MMSYM 2026 Workshop on
Semi-Automated Workflows for Facilitating Multimodal Language Processing
(SWiFT-MLP)
Workshop date 8th of September (co-located with Symposium Series on Multimodal Communication, 9-11 September 2026)
MMSYM 2026 in Leuven, Belgium
About
SWiFT-MLP: Semi-Automated Workflows for Facilitating Multimodal Language Processing is a hands-on workshop on practical, reproducible workflows for analyzing multimodal communication.
It is designed for researchers and students working with audio/video data who want to use new technology to facilitate speech/gesture annotation and analyze gesture kinematics.
Building on the earlier MEDAL workshop on automatic processing of multimodal interaction, SWiFT-MLP introduces semi-automated pipelines to:
- automatically extract body keypoints using MediaPipe
- automatically segment manual gestures
- automatically transcribe speech using WhisperX
- export annotations to common analysis tools (e.g., Praat, ELAN)

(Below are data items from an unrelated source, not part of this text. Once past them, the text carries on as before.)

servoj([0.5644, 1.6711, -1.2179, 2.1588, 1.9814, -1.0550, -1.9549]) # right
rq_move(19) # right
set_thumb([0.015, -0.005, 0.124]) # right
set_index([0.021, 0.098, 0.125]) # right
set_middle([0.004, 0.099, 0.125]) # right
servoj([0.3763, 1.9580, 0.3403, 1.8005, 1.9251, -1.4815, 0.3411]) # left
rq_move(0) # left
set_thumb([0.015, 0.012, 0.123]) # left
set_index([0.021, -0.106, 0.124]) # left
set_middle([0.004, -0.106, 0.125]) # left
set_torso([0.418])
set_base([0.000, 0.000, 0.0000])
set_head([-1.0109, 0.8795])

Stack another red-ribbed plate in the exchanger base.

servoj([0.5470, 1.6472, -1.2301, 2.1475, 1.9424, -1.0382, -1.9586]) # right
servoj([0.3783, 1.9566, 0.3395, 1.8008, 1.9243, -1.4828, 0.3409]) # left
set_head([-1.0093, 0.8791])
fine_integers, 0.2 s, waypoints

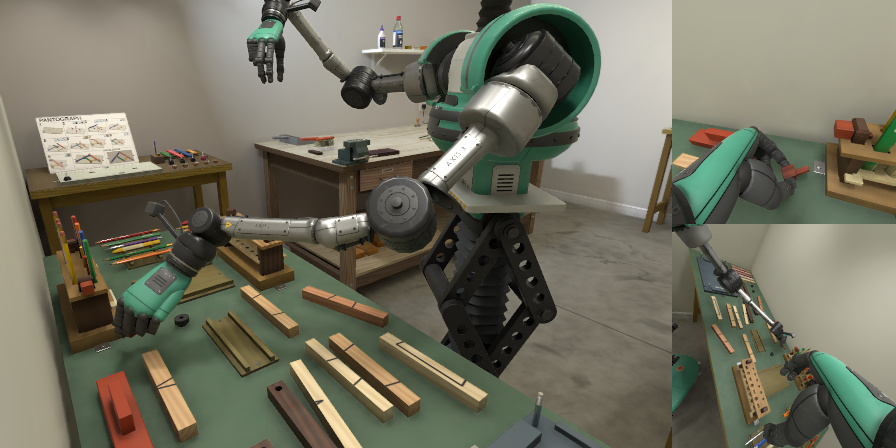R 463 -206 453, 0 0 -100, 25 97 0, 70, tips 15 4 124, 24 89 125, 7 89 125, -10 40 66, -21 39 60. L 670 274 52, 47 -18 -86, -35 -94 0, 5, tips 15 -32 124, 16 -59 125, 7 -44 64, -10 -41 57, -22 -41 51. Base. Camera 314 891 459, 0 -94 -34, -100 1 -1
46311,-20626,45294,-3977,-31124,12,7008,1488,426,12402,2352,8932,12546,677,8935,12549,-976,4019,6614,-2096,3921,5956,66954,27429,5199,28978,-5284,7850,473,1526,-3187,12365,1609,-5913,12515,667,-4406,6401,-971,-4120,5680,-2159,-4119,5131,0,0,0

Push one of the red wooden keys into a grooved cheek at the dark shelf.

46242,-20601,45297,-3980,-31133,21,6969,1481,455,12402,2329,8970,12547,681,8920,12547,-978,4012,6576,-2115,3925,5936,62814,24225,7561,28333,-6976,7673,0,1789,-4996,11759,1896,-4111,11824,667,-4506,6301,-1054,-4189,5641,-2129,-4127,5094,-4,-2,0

- compare signals across modalities (e.g., speech, gesture) and analyze gesture kinematics
The workshop is especially well-suited to the MMSYM community, bringing together perspectives from multimodal communication, linguistics, NLP, computer vision, and cognitive science. It aims to support researchers who need robust, transparent, and reusable workflows for studying embodied communication in interaction.
News
Application
Application is now open until April 30, 2026. We will accept a maximum of 20 participants.
A registration fee of 100 euros will be charged. The cost includes training, coffee breaks, lunch, and a social event in the evening.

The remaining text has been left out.